Jaikiran,
Thank you, I tried this before, not via jboss-service.xml but by adding the classpath on the command line.
This way I get different errors. For external jars any dependent Jar is loaded also from the external repository, instead from the JBoss installation. If not found external, it throws an error. For example it loads commons-fileupload.jar from the external directory because this is also contained there. I then get NoClassDefFoundError or ClassNotFound because other jars needed in my app are not in the external directory but in my JBoss installation.
java.lang.NoClassDefFoundError: javax/portlet/ActionRequest
at org.apache.commons.fileupload.portlet.PortletRequestContext.getContentType(PortletRequestContext.java:73)
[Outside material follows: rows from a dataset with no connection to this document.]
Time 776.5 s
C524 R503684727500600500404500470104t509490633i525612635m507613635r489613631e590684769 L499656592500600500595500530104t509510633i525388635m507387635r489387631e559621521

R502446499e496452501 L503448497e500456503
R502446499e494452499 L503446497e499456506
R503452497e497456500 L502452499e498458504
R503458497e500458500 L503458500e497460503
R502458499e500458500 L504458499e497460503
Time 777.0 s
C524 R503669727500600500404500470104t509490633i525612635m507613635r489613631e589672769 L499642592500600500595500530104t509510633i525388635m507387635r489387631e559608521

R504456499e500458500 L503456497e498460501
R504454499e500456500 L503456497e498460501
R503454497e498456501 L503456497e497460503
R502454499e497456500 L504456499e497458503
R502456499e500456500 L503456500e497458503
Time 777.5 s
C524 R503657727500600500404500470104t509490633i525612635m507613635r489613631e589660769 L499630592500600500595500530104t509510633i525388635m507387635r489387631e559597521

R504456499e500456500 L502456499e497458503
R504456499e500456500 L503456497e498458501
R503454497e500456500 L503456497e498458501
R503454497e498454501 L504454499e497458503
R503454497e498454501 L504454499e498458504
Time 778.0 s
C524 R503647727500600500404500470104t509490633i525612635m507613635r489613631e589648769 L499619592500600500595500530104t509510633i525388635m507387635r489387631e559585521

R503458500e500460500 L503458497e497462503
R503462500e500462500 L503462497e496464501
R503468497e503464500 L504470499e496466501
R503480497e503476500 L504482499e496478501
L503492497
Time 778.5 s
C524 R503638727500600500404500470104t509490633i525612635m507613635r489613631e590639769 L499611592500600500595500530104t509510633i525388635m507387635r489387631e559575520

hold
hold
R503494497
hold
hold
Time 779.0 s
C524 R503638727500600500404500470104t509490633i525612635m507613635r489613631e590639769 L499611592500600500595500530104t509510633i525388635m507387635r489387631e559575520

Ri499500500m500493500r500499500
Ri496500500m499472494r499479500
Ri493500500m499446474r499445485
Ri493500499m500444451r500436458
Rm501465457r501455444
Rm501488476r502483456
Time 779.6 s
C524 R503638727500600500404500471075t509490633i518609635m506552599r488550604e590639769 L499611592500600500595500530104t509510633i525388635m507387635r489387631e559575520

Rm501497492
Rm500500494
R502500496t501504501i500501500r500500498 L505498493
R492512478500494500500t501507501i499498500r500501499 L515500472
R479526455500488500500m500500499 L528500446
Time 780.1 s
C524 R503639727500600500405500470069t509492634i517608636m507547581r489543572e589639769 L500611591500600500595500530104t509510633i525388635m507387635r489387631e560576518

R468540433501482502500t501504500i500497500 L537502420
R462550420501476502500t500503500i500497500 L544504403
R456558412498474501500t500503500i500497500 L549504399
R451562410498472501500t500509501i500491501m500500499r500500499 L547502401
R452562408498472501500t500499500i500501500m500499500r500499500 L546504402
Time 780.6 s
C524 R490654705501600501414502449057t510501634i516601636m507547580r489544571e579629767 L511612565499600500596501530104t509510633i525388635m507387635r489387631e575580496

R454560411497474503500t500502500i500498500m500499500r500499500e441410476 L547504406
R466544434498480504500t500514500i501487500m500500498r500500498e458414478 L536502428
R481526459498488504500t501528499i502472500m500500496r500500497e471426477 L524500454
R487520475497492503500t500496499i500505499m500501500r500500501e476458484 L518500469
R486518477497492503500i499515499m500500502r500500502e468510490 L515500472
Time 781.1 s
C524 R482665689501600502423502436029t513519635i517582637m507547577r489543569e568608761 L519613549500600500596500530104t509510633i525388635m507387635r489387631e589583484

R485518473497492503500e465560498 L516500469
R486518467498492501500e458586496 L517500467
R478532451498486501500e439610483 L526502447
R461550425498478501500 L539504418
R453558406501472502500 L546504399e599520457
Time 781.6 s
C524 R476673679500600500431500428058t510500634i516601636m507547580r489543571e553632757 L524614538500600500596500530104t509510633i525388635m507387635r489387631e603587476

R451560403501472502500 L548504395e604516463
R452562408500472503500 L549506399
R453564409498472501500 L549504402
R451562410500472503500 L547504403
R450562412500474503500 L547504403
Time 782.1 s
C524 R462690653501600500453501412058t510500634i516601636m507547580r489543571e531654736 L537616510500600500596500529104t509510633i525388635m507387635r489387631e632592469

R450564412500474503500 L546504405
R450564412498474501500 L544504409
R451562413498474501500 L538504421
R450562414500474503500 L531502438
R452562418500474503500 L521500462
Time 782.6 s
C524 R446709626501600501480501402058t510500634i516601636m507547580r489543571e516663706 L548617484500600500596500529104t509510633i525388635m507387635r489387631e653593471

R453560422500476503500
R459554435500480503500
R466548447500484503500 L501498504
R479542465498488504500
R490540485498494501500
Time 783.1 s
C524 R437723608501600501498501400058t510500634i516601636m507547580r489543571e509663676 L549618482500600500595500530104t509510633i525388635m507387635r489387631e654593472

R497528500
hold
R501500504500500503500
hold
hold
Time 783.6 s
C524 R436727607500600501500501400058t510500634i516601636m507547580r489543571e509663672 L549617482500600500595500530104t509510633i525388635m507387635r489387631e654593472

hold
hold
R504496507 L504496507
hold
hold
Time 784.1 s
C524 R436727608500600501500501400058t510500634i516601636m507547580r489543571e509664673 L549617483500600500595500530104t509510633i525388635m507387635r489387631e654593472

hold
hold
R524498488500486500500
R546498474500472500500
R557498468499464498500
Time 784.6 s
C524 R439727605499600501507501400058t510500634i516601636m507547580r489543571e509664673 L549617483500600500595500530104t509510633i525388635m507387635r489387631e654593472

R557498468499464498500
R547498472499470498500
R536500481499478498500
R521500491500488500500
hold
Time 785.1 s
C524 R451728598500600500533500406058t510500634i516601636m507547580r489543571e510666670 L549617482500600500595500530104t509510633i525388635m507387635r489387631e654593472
at org.apache.commons.fileupload.FileUploadBase$FileItemIteratorImpl.<init>(FileUploadBase.java:882)
...
portlet.jar and commons-fileupload.jar are contained in server\default\lib, but JBoss does not find portlet.jar because commons-fileupload.jar is loaded from the external jar repository. Any dependent jar specified on the command line must also be in the external repository. I need a way that JBoss looks for dependent jars in the JBoss installation first, if there is a dependency.
Thank you
Hubert
P.S.
And this way I will probably get in trouble if I have (what I do) wars of other vendors which contain different versions of the jars that I currently use.